She cleared her throat as an uncomfortable silence built up on the other end of the phone. Maybe they were both wrong, she thought, seeing the way Jane’s face had lit up when she gave her instructions. Her brown freckles spreading from her nose to the rest of her face, as she became even more animated and gestured with her hands. Brandi nodded slowly, envisioning him the way he had been after their last meeting, surrounded by friends. Maybe baseball held a similar fascination for Roger, she thought suddenly measuring herself and feeling as though she was lacking.

“No, he’s different.” She leaned closer to the counter, suddenly feeling very small, as her words escaped into the air.

“What do you mean?” Teresa asked, sensing a rift between them. Her voice elevating to an even higher pitch as Brandi passed a hand over her stomach and wiped away the cloudy liquid that was running down the side of her bandage.
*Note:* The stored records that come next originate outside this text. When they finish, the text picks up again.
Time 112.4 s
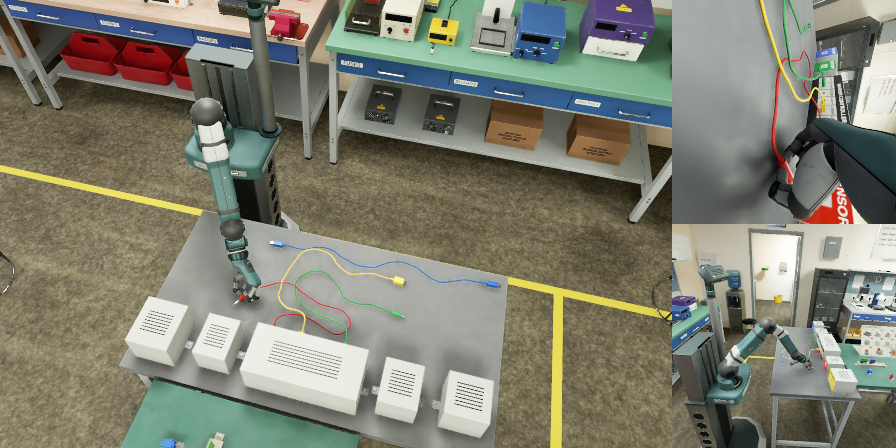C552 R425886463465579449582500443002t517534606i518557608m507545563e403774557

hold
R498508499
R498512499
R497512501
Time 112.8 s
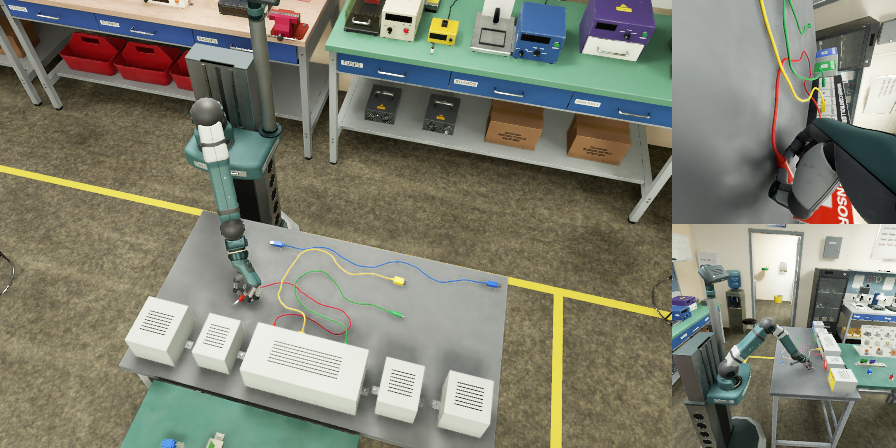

Cradling the phone between her head and neck, she moved towards the paper towels and ripped out a few, then she moved towards the sick and washed her hands, trying to remember what her mother had said about the salve – a purplish ointment – she had given her that morning, which she had said would prevent scarring.
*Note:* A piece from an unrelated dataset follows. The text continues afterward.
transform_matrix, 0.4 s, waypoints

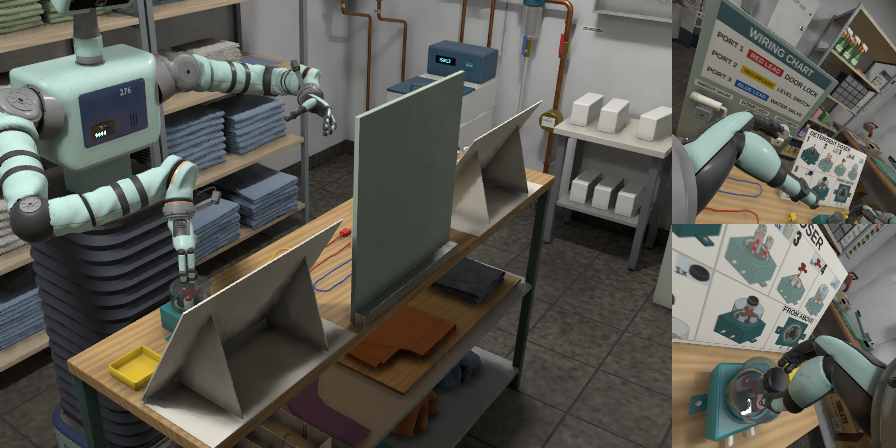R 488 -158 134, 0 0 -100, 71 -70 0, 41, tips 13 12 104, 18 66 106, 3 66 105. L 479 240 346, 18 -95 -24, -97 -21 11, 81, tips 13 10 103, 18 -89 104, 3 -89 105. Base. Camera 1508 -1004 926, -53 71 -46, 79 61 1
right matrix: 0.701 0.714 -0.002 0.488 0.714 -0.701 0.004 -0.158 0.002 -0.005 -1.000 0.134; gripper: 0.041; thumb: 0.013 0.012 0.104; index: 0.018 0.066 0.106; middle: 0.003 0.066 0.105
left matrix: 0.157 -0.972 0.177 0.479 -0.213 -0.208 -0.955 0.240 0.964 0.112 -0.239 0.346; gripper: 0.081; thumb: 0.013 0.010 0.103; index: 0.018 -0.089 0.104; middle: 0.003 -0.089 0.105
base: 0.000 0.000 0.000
“Our lives should revolve around books and boys and parties,” Teresa said, baring down on her. Brandi shifted her position by the sink, thinking that her friend had somehow misspoken. Forgetting all the talk of books and grades and external expectations, as she pulled out a chair and took a seat.
“Don’t you agree?”

Obediently, Brandi nodded, giving herself over to her friend’s words as if nothing else mattered. Not even her own resignation. In their short time together, Teresa routinely reminded her about the fact that they had been born twenty nine days apart. Teresa of course leading not just by weight and height but also by hours and days. “Yeah, I guess so,” she said, turning to eye the clock. Trying to piece together the length of their conversation, because she would need to apply more salve and then change the dressing.

“Ok,” Teresa huffed. “Try not to sound too enthusiastic. It’s not my fault nobody’s ever met his parents or seen his siblings.” Forgetting for a second that she was on the phone, Brandi nodded and then said, “Sure.” Wondering what had implored her to call or even to start this discussion.

And then she remembered her promise to give her friend a second chance. To start over. Even though, Teresa still hadn’t apologized. She had only acted as though things hadn’t changed between them. And her mother had seemed calmer, reassured when she had witness their playful banter the day before. Perhaps sensing, like her, that everything was returning to normal. So, there would be no talk of her mother’s connection to Nicholas. Or the people in the diner who probably wanted her dead.

She shook her head, remembering her talk with her mother that morning; she had been the one to speculate about the death part, while encouraging Brandi to make a few changes with her life.

“Forget the necklace,” she insisted, offering one of her empty jewelry cases. “Put it somewhere safe, where no one will touch it.”

“But this is what I want,” Brandi had informed her, wiping away fierce tears that refused to be abated, as she gritted her teeth, trying her best to endure the fresh application of salve that had accompanied the changing of her bandage. Her hand stopping her mother mid-turn.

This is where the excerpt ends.